The combined size
of the federal, provincial, and municipal governments increased in all
but two provinces over the 2007 to 2019 period relative
to the sizes of their
economies, finds
a new study released today by the Fraser Institute, an independent, non-partisan
Canadian public policy
think-tank.
“The
size of government increased in eight of ten
provinces and the country as a whole going into the pandemic,”
said Alex
Whalen, policy analyst at the
Fraser Institute and co-author of
The Size of
Government in Canada
in 2019.
The study
measures federal, provincial, and local
government
spending in each province as a share of the
economy (GDP) from 2007
to 2019, the most recent year of comparable data.
Both 2007
and 2019 preceded a recession and thus provide an opportunity to compare
like-years.
It finds
that
government size grew in every province except Saskatchewan and Prince Edward
Island during that
period.
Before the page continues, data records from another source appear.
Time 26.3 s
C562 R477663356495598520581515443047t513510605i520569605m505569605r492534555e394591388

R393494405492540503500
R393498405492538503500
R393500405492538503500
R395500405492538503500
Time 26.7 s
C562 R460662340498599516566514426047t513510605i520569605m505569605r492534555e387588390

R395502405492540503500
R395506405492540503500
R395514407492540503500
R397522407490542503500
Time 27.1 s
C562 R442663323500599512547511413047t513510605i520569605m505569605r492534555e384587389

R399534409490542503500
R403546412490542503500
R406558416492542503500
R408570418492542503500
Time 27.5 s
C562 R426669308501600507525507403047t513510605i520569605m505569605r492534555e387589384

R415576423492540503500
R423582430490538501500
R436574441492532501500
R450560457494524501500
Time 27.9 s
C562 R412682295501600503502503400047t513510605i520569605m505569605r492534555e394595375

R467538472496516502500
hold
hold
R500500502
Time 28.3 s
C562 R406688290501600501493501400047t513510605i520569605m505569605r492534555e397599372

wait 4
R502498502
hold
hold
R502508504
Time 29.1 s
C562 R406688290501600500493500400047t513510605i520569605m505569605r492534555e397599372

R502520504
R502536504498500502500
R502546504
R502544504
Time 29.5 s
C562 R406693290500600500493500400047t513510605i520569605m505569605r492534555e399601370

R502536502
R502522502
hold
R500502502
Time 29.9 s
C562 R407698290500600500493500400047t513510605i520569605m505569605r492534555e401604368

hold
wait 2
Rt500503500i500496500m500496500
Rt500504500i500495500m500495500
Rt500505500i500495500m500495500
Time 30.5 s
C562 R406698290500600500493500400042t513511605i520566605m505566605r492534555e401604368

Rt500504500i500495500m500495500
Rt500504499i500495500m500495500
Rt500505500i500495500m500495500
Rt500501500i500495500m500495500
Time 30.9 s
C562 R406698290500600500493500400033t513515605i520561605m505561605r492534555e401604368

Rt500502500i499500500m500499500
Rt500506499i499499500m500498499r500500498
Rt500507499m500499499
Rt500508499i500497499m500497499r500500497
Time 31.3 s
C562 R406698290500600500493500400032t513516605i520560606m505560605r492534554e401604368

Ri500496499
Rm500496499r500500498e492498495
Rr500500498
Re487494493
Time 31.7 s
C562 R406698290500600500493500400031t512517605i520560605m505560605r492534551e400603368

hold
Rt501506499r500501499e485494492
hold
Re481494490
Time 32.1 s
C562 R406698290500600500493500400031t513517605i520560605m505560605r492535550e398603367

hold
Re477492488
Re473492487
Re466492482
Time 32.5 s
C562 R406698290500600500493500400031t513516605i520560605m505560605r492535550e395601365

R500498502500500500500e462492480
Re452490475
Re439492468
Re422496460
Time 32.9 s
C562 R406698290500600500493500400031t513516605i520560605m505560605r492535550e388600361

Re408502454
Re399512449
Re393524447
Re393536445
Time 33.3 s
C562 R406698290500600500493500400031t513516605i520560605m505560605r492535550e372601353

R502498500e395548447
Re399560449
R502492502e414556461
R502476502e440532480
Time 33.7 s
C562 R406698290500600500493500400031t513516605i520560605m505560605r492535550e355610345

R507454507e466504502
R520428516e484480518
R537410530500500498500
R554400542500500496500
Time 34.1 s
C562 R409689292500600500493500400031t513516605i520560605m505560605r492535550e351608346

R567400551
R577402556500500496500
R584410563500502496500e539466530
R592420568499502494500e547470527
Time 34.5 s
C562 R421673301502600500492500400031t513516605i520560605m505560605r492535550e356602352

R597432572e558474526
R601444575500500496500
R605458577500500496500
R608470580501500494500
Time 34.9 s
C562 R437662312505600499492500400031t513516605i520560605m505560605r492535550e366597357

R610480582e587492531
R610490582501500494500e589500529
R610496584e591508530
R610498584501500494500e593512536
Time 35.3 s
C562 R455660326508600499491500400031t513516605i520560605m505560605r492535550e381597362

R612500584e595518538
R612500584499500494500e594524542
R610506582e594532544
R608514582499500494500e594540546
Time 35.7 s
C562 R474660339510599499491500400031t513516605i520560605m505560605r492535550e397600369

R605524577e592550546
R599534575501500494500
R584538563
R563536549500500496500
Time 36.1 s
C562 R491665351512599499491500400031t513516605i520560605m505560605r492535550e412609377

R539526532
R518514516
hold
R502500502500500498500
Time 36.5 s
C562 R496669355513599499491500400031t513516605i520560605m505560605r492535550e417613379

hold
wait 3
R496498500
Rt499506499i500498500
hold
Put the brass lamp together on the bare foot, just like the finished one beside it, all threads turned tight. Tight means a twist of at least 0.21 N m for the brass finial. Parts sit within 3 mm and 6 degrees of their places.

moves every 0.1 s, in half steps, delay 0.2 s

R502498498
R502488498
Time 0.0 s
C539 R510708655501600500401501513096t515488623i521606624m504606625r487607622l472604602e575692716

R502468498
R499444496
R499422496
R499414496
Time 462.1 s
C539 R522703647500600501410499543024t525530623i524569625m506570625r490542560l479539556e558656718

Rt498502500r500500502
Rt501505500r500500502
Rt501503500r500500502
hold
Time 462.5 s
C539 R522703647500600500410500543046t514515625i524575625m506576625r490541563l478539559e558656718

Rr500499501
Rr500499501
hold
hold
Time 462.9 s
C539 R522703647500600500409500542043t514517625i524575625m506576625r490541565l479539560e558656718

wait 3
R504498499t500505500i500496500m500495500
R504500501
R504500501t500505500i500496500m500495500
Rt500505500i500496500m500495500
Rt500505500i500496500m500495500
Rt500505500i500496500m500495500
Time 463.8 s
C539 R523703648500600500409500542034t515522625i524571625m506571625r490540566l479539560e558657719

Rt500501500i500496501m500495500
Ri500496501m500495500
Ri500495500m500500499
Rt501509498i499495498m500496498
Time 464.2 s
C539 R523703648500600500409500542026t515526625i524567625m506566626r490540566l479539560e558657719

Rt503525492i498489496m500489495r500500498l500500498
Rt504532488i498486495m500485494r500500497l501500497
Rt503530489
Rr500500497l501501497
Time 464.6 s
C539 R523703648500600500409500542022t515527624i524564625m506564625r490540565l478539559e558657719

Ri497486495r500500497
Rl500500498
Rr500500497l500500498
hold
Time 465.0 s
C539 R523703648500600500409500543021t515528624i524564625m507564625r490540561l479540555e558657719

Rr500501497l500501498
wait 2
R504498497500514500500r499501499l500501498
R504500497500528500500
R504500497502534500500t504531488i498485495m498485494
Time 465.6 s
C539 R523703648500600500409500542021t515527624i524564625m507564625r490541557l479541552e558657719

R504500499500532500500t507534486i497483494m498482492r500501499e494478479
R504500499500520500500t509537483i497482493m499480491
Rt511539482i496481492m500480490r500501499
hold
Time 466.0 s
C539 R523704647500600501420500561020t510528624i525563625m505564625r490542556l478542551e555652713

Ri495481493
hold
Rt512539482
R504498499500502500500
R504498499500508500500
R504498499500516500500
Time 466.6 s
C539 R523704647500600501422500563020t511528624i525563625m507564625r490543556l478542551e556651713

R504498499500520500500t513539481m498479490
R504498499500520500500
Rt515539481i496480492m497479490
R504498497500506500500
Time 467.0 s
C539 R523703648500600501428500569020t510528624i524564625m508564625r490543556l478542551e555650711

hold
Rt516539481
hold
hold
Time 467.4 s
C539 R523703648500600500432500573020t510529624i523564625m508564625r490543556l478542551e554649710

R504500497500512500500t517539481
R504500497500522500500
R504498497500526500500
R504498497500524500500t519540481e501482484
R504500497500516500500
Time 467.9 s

In
2019, the
size of government relative to the economy as a whole across
Canada ranged
from a
low of 29.7 per cent
in Alberta to a
high of 60.2
per cent in
Nova Scotia,
and was 40.4 per cent for Canada as a whole.
Previous
research has shown that the size of government (as
a share of the economy) to maximize economic
growth and social progress is
between 26 and
30 per cent of the economy (GDP). When governments exceed
that size, it imposes negative
effects on
the economy, such as
crowding out
private sector investment, but without providing
proportionate
benefits such as greater social progress.
Crucially,
the data used in the analysis is prior to COVID-19
and recession-related
spending, meaning the size of government already exceeded the optimal
size prior to
the current spike in spending.
“It’s important
to understand just how
much governments
across Canada have grown in recent years, and what impact that might
have on our economic recovery moving forward,” said Whalen.